God love the women who install workplace signs like, “Your Mother Doesn’t Work Here.Do Your Dishes.” Otherwise-likeable people in offices everywhere “soak” their dishes in the only sink big enough for lactating employees to rinse their breast pumps. Once I taped up a laminated medical photo of multiplying bacteria in a wordless volley on behalf of the breast-feeders. Someone removed it (as another sign in my condo recently warned, “We don’t know who…YET!”) because, apparently, the sign-remover thought it gross. Look in the sink, pally. There’s your gross.

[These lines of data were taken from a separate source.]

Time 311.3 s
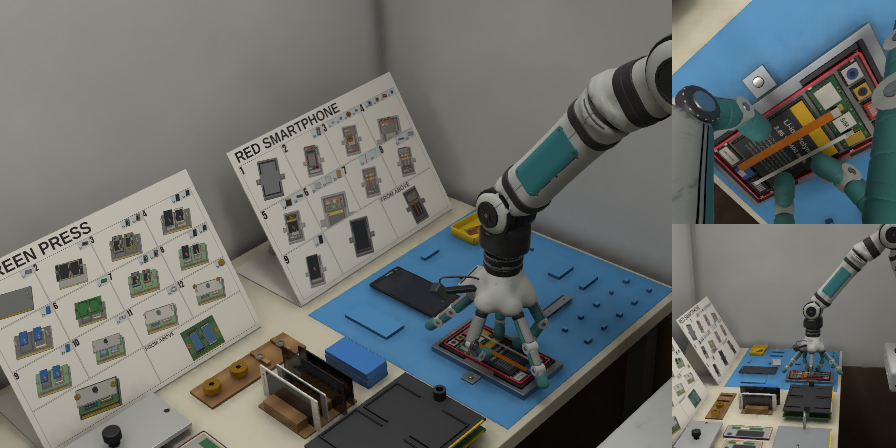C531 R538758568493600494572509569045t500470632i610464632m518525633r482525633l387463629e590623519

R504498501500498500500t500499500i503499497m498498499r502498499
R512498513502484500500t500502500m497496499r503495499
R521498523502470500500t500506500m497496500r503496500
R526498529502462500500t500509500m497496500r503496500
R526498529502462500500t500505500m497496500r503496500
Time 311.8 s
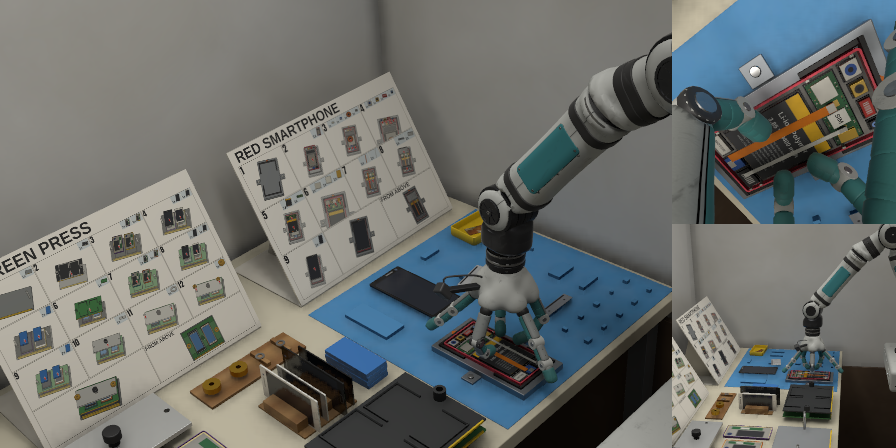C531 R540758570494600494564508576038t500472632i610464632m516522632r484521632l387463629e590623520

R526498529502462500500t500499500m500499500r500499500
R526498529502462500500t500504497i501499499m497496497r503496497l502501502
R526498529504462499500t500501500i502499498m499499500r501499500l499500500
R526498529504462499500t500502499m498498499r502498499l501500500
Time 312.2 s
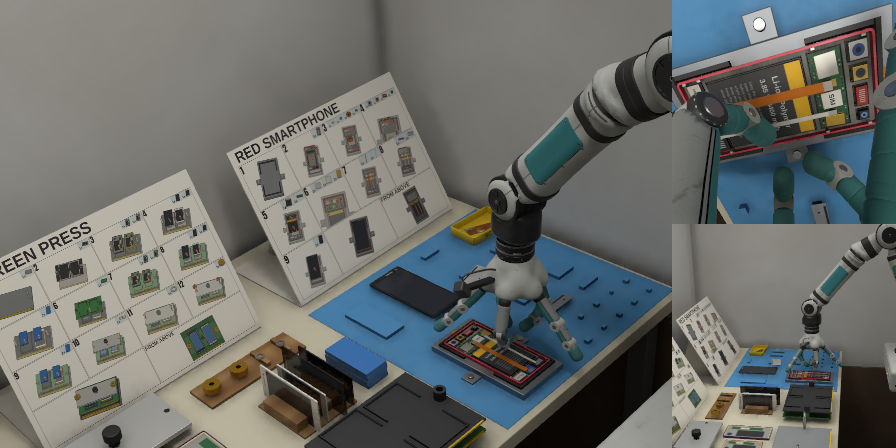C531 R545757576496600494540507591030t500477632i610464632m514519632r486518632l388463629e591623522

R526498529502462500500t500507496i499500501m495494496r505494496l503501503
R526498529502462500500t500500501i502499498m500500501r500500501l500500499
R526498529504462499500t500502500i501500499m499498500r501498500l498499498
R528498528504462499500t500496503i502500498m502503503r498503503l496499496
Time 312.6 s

It’s just another terrible example of how mankind has made little progress. We’ve killed each other differently over time, from spears to boiling oil to nerve gas to WMD, but we are still murdering each other and taking each other’s stuff and many, many of us won’t pull our own weight. Not to mention the littering.
I realize there are brain health issues. Some people are just barmy. And for most of my adult life I had neither a dishwasher nor washing machine and I promise you those items make a BIG difference, and it’s one reason why many peoples of the lands hate Americans. We don’t have dysentery every Thursday or have to beat our clothes with rocks, riverside.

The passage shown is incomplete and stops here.